Street Sweeper Social Club (Boots Riley) by Preach Jacobs @ Vapors Magazine


Street Sweeper Social Club (Boots Riley) by Preach Jacobs
Words by Preach Jacobs
Photo by Jorge Peniche

Rap music seems to have lost its balls. Rappers have traded the ‘fight-the-power’ creed of the late 80s for a flashy, light-hearted approach to the music that was born to rebel. Thankfully, for about a decade and a half, Boots Riley has been going against that grain and doing more than just ‘sticking it to the man’. Now, he’s collaborating with like-minded guitarist Tom Morello of Rage Against the Machine fame to form the Street Sweepers Social Club. One of rap’s most intriguing voices sat down with me. Here’s what he had to say:

Being that rap music isn’t as politically charged as it once was, how do you feel about the climate now compared to when you started?

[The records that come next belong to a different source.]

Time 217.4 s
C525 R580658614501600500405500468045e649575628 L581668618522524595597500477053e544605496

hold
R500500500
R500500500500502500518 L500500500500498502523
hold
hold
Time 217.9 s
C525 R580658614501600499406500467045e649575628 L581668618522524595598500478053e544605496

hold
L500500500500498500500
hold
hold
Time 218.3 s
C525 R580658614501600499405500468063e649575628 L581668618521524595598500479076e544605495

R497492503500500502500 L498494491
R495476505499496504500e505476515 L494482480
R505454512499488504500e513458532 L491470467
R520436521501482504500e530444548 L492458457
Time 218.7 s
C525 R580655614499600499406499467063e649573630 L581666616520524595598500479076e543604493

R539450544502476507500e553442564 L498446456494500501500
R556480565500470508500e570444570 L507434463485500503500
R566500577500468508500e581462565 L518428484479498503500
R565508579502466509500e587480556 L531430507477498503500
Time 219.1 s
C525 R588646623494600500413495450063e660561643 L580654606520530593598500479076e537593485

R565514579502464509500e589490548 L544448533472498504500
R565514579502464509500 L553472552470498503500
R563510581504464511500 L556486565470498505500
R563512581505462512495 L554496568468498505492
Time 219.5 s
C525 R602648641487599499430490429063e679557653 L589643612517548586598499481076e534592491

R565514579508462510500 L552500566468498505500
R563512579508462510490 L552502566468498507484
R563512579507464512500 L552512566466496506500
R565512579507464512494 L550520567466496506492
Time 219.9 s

Where do you feel that you fit in?
When ‘Kill My Landlord’ came out in ’93 all of these clubs that are doing hip-hop now weren’t doing that. They were doing rock. We had a video that was number two on BET and couldn’t get a tour going. Booking agents didn’t have the connections to get touring around the country. Rap was always thought to be be bought by white kids but attended mostly by people of color. Back then rap shows got shut down before they happened, because they thought it would be too violent.

Did you feel uncomfortable that this black music was purchased mostly by white suburbia?
It was always known, even in the late 80s, that people buying hip-hop were white kids. The difference was that white people were scared to come to the shows. The white kids that came were the ones that would hang with the black crowd. Now, white kids can come to these shows and not know any black people. That’s how you can do 150 shows a year as a hip-hop artist now.

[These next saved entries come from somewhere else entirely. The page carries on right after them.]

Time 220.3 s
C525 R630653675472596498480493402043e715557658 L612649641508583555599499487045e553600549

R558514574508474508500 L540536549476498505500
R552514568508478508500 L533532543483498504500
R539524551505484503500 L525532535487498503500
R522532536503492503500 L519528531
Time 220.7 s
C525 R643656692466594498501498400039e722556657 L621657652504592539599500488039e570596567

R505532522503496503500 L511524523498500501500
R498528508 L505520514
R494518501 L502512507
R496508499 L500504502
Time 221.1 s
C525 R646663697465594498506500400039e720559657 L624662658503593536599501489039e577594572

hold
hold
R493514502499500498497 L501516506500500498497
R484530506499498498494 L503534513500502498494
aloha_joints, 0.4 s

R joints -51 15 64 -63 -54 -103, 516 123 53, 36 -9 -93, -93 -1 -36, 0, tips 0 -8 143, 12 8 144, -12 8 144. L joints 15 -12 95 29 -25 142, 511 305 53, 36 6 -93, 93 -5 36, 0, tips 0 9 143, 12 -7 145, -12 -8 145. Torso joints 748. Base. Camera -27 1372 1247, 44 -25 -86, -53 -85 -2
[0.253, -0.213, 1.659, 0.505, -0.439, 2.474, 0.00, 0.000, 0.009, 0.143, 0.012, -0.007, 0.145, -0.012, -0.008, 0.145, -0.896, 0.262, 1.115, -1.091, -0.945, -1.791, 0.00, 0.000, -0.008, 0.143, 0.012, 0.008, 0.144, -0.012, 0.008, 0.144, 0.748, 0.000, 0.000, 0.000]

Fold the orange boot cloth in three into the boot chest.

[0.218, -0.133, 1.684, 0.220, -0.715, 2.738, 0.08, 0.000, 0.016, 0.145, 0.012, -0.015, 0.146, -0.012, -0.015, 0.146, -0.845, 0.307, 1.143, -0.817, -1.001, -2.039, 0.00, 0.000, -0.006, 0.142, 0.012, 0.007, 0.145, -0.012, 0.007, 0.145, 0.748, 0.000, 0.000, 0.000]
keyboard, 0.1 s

How do you feel today’s politics affect your music now? Things like Iran’s outcry with the election etc.

People are in a position where they’re stressed out. They have a hard time paying their bills, hard time keeping a roof over their heads etc. Naturally people want music to talk about the struggle that they’re going through. Stuff that’s considered political, hip-hop isn’t addressing that stuff. Artists are talking about money and people can’t relate to it; there needs to be a movement with artists addressing our problems. One thing that’s interesting about Iran is how when they felt the election was stolen, people were out in the streets. That didn’t’ happen here. The people wanted radical change, and when they’ve gotten to that point that they may get killed but they’ll be out in the streets to make it happen. Here we think we’re so free that we don’t have to worry about that.

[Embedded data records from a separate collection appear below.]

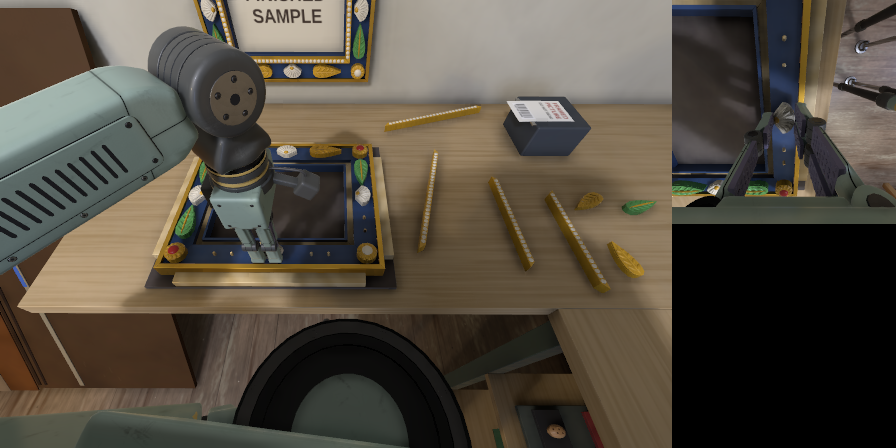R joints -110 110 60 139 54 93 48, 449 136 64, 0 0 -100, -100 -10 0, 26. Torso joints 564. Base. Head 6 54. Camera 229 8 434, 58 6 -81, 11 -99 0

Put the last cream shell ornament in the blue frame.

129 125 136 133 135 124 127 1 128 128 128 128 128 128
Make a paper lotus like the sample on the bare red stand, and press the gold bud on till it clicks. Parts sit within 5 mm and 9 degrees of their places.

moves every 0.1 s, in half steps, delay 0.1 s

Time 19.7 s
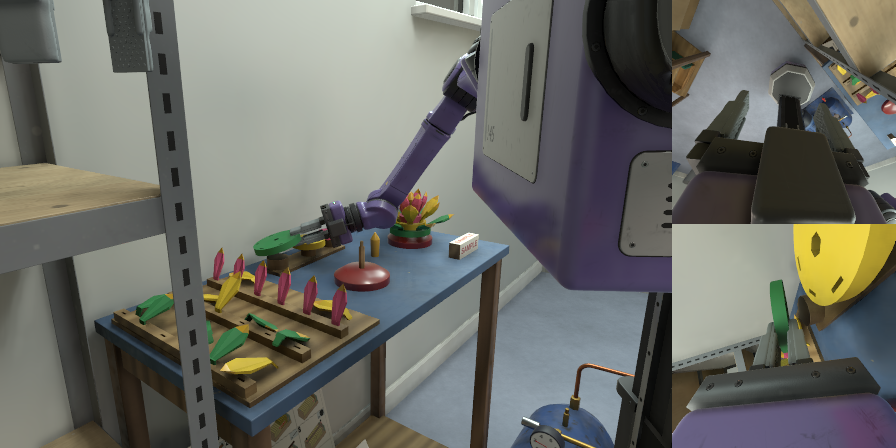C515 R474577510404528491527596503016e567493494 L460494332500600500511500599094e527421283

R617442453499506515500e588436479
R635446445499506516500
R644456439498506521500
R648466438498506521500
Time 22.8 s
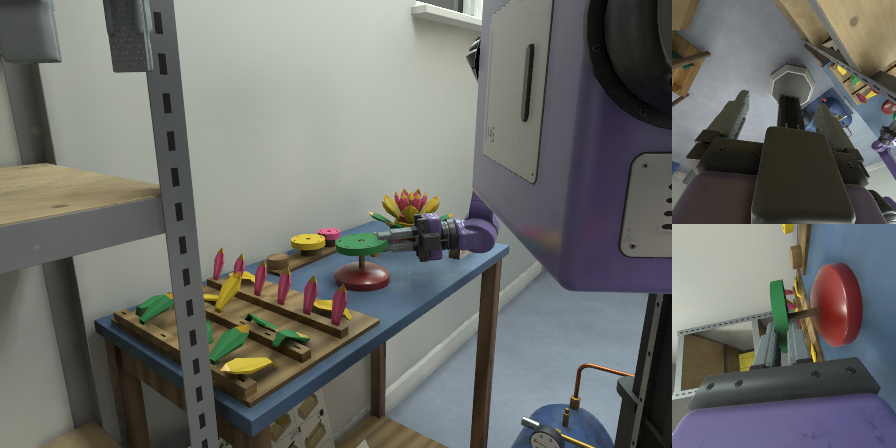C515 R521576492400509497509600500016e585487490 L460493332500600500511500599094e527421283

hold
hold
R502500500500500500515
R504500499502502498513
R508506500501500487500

Tell me about Street Sweeper Social Club and how did you end up working with Tom Morello?

Over the years The Coup’s live show was a rock show instead of a hip-hop show. Tom hit me out of the blue and told me he wanted me to join his ‘Tell Them The Truth Tour’ in the fall of ’03. We would play together and do stuff on stage together at his ‘Night Watchman’ shows. The one night he took me to dinner and said, “We’re in a band. It’s called Street Sweeper Social Club.” He didn’t even ask me. He just gave me a cassette with 26 riffs and told me to start writing. I didn’t give him an answer; I told him I wouldn’t answer him until we sell 30 million.